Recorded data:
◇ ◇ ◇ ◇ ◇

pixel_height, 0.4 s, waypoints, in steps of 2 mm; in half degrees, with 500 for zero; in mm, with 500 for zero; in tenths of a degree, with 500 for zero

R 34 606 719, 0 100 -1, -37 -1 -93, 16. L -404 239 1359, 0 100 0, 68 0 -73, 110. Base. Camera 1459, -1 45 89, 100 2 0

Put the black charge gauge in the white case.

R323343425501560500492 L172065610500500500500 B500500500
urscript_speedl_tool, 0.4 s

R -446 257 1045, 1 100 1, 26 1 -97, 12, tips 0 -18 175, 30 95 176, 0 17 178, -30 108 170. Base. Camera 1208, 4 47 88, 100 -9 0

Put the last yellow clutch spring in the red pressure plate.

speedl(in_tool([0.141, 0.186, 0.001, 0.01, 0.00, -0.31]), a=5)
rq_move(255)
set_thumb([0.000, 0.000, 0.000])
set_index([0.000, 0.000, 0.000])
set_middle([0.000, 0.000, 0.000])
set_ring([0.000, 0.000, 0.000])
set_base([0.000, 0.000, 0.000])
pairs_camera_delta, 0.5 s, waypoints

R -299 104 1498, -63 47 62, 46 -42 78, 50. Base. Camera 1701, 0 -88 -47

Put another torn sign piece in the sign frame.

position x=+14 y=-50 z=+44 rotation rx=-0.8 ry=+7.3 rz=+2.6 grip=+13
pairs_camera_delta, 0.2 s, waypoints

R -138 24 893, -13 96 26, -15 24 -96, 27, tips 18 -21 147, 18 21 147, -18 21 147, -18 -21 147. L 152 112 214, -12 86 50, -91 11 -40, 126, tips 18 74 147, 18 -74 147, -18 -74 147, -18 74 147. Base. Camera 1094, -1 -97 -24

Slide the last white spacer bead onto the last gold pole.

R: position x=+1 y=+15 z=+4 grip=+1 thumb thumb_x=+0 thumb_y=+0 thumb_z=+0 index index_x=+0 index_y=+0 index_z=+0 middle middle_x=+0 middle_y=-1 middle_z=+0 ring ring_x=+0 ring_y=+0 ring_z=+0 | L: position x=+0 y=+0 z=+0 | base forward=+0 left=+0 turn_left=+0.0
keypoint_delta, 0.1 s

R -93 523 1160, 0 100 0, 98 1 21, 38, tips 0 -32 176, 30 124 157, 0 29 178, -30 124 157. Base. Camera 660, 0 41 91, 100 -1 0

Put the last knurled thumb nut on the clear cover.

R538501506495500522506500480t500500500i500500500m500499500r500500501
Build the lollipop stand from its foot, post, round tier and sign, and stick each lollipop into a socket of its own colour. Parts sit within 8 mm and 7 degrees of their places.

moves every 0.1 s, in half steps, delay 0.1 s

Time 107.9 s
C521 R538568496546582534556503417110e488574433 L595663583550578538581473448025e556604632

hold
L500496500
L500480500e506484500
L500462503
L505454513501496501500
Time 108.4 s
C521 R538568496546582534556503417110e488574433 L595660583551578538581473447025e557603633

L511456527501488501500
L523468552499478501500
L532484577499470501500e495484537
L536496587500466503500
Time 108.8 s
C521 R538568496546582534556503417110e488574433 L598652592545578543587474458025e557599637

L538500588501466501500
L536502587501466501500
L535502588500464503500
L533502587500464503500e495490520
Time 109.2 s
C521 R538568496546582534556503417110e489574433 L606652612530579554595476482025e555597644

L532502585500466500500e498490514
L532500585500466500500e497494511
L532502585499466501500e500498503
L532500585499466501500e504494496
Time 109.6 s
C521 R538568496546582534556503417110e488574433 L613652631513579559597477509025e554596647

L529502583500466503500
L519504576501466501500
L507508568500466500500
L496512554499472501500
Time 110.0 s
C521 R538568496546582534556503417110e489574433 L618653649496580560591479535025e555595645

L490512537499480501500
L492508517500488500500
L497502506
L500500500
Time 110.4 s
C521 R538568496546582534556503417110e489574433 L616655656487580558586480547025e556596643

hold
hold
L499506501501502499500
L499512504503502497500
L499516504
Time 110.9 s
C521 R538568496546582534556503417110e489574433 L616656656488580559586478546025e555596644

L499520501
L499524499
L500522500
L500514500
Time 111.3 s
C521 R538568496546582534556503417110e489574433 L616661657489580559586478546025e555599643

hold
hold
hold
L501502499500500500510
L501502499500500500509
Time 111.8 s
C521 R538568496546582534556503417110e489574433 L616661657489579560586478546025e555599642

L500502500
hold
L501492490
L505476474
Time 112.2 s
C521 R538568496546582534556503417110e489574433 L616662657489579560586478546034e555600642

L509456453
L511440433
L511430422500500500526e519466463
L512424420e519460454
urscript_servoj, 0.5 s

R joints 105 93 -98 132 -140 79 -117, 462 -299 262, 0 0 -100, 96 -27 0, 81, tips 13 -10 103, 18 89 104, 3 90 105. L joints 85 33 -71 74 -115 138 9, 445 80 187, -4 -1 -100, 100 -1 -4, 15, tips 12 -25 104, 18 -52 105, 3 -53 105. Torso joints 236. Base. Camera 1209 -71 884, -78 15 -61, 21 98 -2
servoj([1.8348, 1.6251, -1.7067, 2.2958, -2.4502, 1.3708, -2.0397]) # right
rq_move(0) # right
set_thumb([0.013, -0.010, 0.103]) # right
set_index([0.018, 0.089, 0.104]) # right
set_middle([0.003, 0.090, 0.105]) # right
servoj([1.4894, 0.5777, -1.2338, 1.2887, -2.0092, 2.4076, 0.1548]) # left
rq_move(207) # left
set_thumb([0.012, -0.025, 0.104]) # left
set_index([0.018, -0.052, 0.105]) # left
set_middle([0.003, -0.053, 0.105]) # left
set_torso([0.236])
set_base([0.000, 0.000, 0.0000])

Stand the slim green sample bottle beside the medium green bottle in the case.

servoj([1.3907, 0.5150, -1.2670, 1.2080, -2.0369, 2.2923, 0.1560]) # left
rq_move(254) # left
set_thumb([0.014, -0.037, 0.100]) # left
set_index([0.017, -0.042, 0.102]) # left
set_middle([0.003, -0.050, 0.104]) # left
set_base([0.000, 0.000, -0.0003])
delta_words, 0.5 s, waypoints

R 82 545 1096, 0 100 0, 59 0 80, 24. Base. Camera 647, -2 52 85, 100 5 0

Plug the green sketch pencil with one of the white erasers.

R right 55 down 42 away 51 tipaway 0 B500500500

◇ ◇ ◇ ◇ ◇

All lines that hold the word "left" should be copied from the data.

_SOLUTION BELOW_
R: position x=+1 y=+15 z=+4 grip=+1 thumb thumb_x=+0 thumb_y=+0 thumb_z=+0 index index_x=+0 index_y=+0 index_z=+0 middle middle_x=+0 middle_y=-1 middle_z=+0 ring ring_x=+0 ring_y=+0 ring_z=+0 | L: position x=+0 y=+0 z=+0 | base forward=+0 left=+0 turn_left=+0.0
servoj([1.4894, 0.5777, -1.2338, 1.2887, -2.0092, 2.4076, 0.1548]) # left
rq_move(207) # left
set_thumb([0.012, -0.025, 0.104]) # left
set_index([0.018, -0.052, 0.105]) # left
set_middle([0.003, -0.053, 0.105]) # left
servoj([1.3907, 0.5150, -1.2670, 1.2080, -2.0369, 2.2923, 0.1560]) # left
rq_move(254) # left
set_thumb([0.014, -0.037, 0.100]) # left
set_index([0.017, -0.042, 0.102]) # left
set_middle([0.003, -0.050, 0.104]) # left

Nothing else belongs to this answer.